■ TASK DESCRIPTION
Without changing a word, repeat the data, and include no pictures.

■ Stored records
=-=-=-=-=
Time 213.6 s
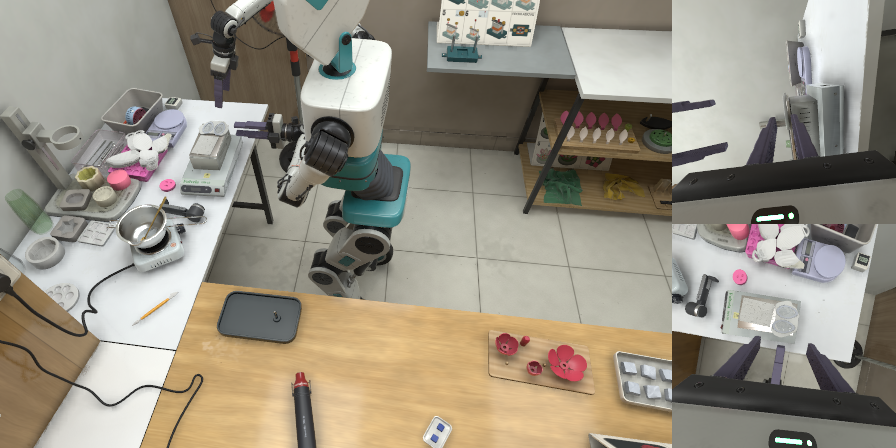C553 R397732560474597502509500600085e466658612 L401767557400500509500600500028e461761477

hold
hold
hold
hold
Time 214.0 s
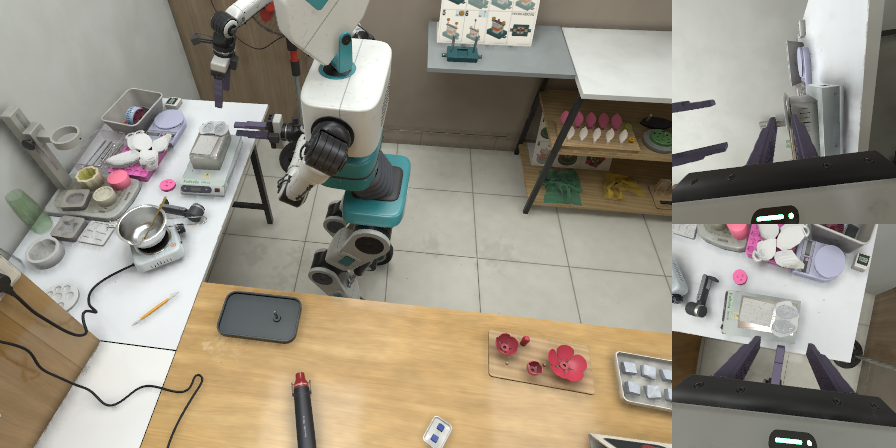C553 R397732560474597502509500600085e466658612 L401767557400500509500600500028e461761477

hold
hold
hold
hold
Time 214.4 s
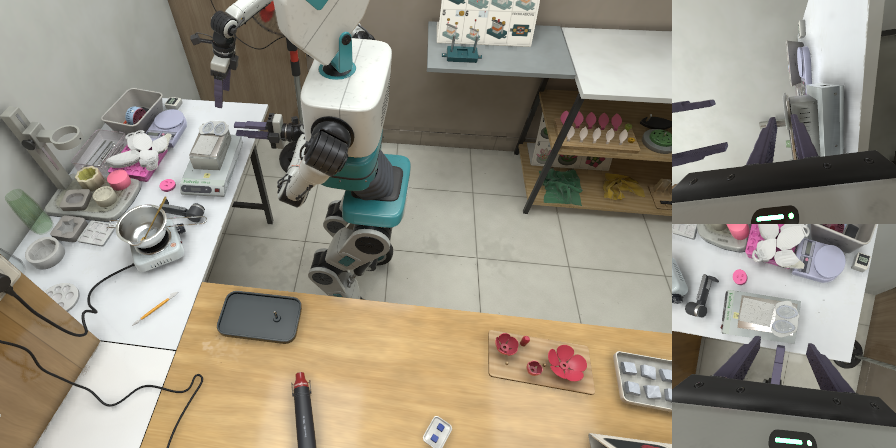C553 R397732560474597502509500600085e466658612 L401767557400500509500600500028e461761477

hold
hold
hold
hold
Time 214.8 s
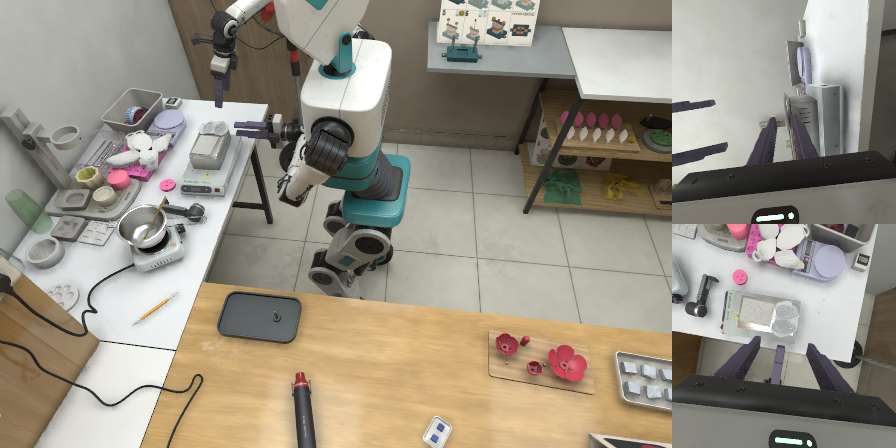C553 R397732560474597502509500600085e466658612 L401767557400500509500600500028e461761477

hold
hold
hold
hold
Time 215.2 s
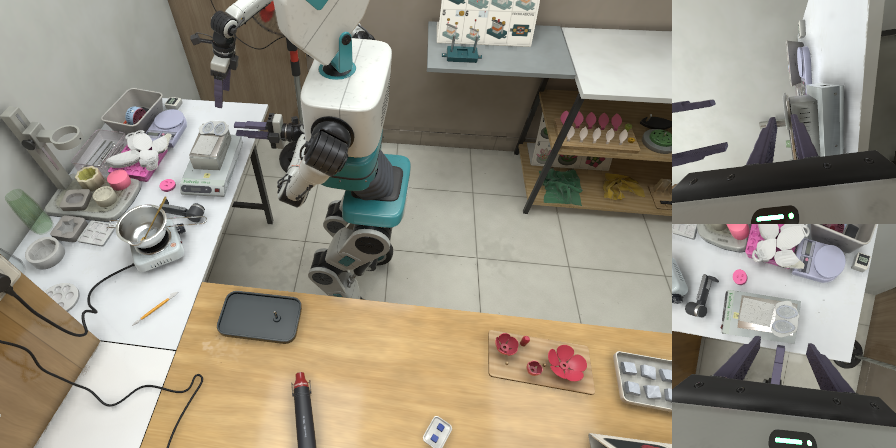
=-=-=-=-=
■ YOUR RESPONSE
Time 213.6 s
C553 R397732560474597502509500600085e466658612 L401767557400500509500600500028e461761477

hold
hold
hold
hold
Time 214.0 s
C553 R397732560474597502509500600085e466658612 L401767557400500509500600500028e461761477

hold
hold
hold
hold
Time 214.4 s
C553 R397732560474597502509500600085e466658612 L401767557400500509500600500028e461761477

hold
hold
hold
hold
Time 214.8 s
C553 R397732560474597502509500600085e466658612 L401767557400500509500600500028e461761477

hold
hold
hold
hold
Time 215.2 s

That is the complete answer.